An AI-generated robot sitting in front of a computer, responding to customer service tickets.

AI21 CEO says transformers not right for AI agents due to error perpetuation

11 Oct 2024, 20:03 by Emilia David · VentureBeat

As more enterprise organizations look to the so-called agentic future, one barrier may be how AI models are built. For enterprise AI developer AI21, the answer is clear, the industry needs to look to other model architectures to enable more efficient AI agents.

Ori Goshen, AI21 CEO, said in an interview with VentureBeat that Transformers, the most popular model architecture, has limitations that would make a multi-agent ecosystem difficult.

“One trend I’m seeing is the rise of architectures that aren’t Transformers, and these alternative architectures will be more efficient,” Goshen said. “The architecture is computationally expensive, meaning the longer the context it handles, the slower and more costly it becomes. Agents need to call LLMs multiple times, often with extensive context at each step, which makes the transformer architecture a bottleneck.”

AI21, which focuses on developing enterprise AI solutions, has made the case before that Transformers should be an option for model architecture but not the default. It is developing foundation models using its JAMBA architecture, short for Joint Attention and Mamba architecture. It is based on the Mamba architecture developed by researchers from Princeton University and Carnegie Mellon University, which can offer faster inference times and longer context.

Goshen said alternative architectures, like Mamba and Jamba, can often make agentic structures more efficient and, most importantly, affordable. For him, Mamba-based models have better memory performance, which would make agents, particularly agents that connect to other models, work better.

He attributes the reason why AI agents are only now gaining popularity — and why most agents have not yet gone into product — to the reliance on LLMs built with transformers.

“The main reason agents are not in production mode yet is reliability or the lack of reliability,” Goshen said. “Since LLMs are inherently stochastic, additional elements will need to be integrated to ensure the level of reliability required.”

Enterprise agents are growing in popularity

AI agents emerged as one of the biggest trends in enterprise AI this year. Several companies launched AI agents and platforms to make it easy to build agents.

ServiceNow announced updates to its Now Assist AI platform, including a library of AI agents for customers. Salesforce has its stable of agents called Agentforce while Slack has begun allowing users to integrate agents from Salesforce, Cohere, Workday, Asana, Adobe and more.

Goshen believes that this trend will become even more popular with the right mix of models and model architectures.

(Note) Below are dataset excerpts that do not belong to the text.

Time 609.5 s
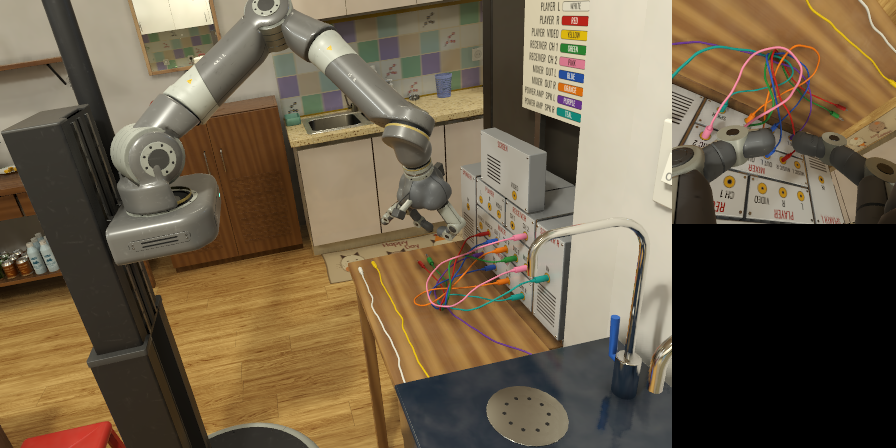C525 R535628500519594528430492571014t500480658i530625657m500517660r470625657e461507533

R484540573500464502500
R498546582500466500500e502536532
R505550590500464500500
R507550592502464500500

“Some use cases that we see now, like question and answers from a chatbot, are basically glorified search,” he said. “I think real intelligence is in connecting and retrieving different information from sources.”

Goshen added that AI21 is in the process of developing offerings around AI agents.

Other architectures vying for attention

Goshen strongly supports alternative architectures like Mamba and AI21’s Jamba, mainly because he believes transformer models are too expensive and unwieldy to run.

Instead of an attention mechanism that forms the backbone of transformer models, Mamba can prioritize different data and assign weights to inputs, optimize memory usage, and use a GPU’s processing power.

Mamba is growing in popularity. Other open-source and open-weight AI developers have begun releasing Mamba-based models in the past few months. Mistral released Codestral Mamba 7B in July, and in August, Falcon came out with its own Mamba-based model, Falcon Mamba 7B.

However, the transformer architecture has become the default, if not standard, choice when developing foundation models. OpenAI’s GPT is, of course, a transformer model—it’s literally in its name—but so are most other popular models.

Goshen said that, ultimately, enterprises want whichever approach is more reliable. But organizations must also be wary of flashy demos promising to solve many of their problems.

“We’re at the phase where charismatic demos are easy to do, but we’re closer to that than to the product phase,” Goshen said. “It’s okay to use enterprise AI for research, but it’s not yet at the point where enterprises can use it to inform decisions.”